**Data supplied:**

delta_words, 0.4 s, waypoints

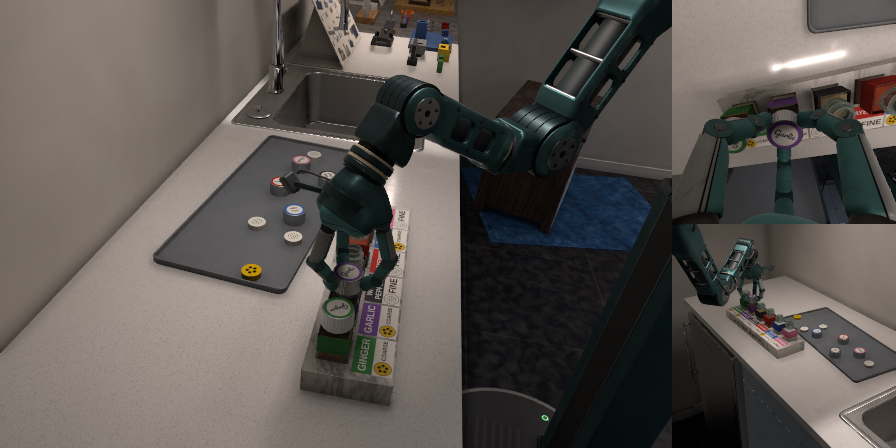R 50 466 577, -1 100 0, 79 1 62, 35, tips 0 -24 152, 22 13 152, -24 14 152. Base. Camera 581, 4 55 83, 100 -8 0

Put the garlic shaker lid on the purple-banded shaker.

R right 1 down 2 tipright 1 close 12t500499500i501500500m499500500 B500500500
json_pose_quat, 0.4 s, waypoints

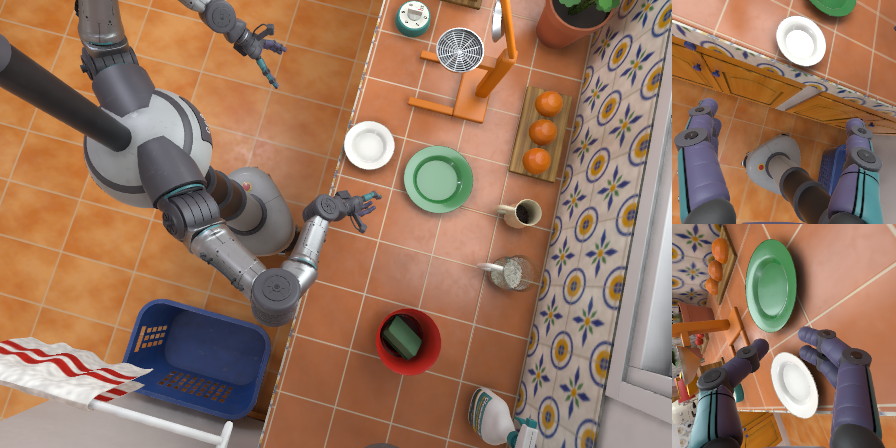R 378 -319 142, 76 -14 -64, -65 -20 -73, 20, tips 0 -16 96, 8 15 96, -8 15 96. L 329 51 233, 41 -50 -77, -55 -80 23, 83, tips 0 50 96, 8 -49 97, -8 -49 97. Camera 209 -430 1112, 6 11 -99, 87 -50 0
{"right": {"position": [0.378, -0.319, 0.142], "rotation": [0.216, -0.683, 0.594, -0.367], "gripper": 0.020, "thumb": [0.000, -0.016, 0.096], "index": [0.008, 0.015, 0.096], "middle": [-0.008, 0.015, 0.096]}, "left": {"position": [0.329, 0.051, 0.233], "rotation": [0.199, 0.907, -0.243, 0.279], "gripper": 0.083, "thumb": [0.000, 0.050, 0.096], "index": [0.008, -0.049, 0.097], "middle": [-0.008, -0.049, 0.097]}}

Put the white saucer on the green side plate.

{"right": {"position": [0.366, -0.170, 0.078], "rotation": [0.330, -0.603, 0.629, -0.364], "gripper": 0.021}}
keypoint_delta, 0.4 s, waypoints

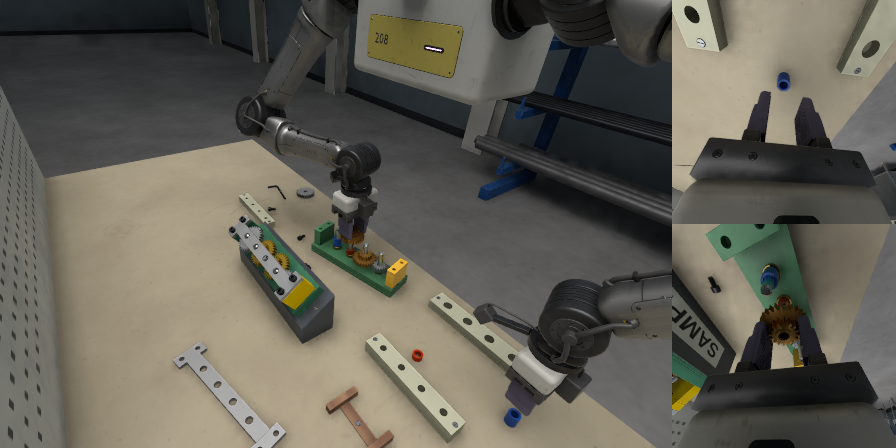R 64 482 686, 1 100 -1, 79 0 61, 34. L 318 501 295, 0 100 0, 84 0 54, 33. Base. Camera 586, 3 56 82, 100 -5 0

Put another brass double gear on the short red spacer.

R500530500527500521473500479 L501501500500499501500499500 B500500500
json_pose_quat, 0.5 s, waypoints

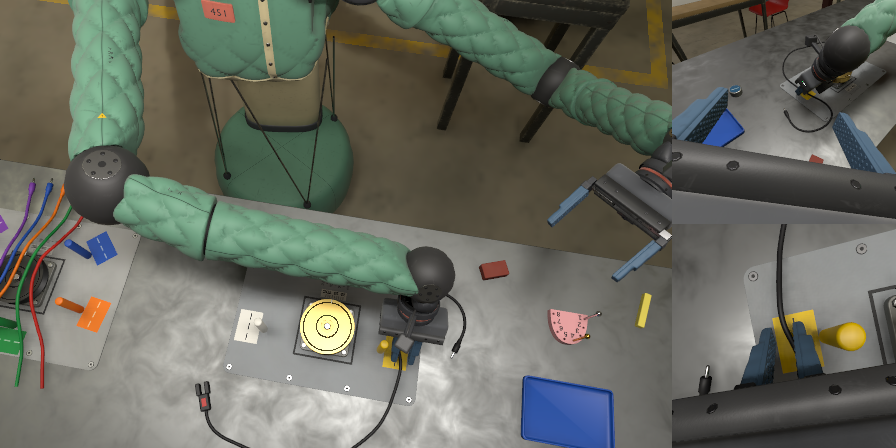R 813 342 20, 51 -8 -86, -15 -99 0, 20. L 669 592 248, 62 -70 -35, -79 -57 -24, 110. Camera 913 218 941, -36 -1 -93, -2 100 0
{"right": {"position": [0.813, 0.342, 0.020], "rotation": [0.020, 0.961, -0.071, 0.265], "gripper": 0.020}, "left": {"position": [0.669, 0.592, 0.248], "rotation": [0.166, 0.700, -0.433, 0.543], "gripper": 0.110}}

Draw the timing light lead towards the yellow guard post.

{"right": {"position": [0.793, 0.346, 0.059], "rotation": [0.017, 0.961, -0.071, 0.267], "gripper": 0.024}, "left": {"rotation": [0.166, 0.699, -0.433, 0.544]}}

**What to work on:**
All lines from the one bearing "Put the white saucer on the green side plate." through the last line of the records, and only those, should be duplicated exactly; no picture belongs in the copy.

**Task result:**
Put the white saucer on the green side plate.

{"right": {"position": [0.366, -0.170, 0.078], "rotation": [0.330, -0.603, 0.629, -0.364], "gripper": 0.021}}
keypoint_delta, 0.4 s, waypoints

R 64 482 686, 1 100 -1, 79 0 61, 34. L 318 501 295, 0 100 0, 84 0 54, 33. Base. Camera 586, 3 56 82, 100 -5 0

Put another brass double gear on the short red spacer.

R500530500527500521473500479 L501501500500499501500499500 B500500500
json_pose_quat, 0.5 s, waypoints

R 813 342 20, 51 -8 -86, -15 -99 0, 20. L 669 592 248, 62 -70 -35, -79 -57 -24, 110. Camera 913 218 941, -36 -1 -93, -2 100 0
{"right": {"position": [0.813, 0.342, 0.020], "rotation": [0.020, 0.961, -0.071, 0.265], "gripper": 0.020}, "left": {"position": [0.669, 0.592, 0.248], "rotation": [0.166, 0.700, -0.433, 0.543], "gripper": 0.110}}

Draw the timing light lead towards the yellow guard post.

{"right": {"position": [0.793, 0.346, 0.059], "rotation": [0.017, 0.961, -0.071, 0.267], "gripper": 0.024}, "left": {"rotation": [0.166, 0.699, -0.433, 0.544]}}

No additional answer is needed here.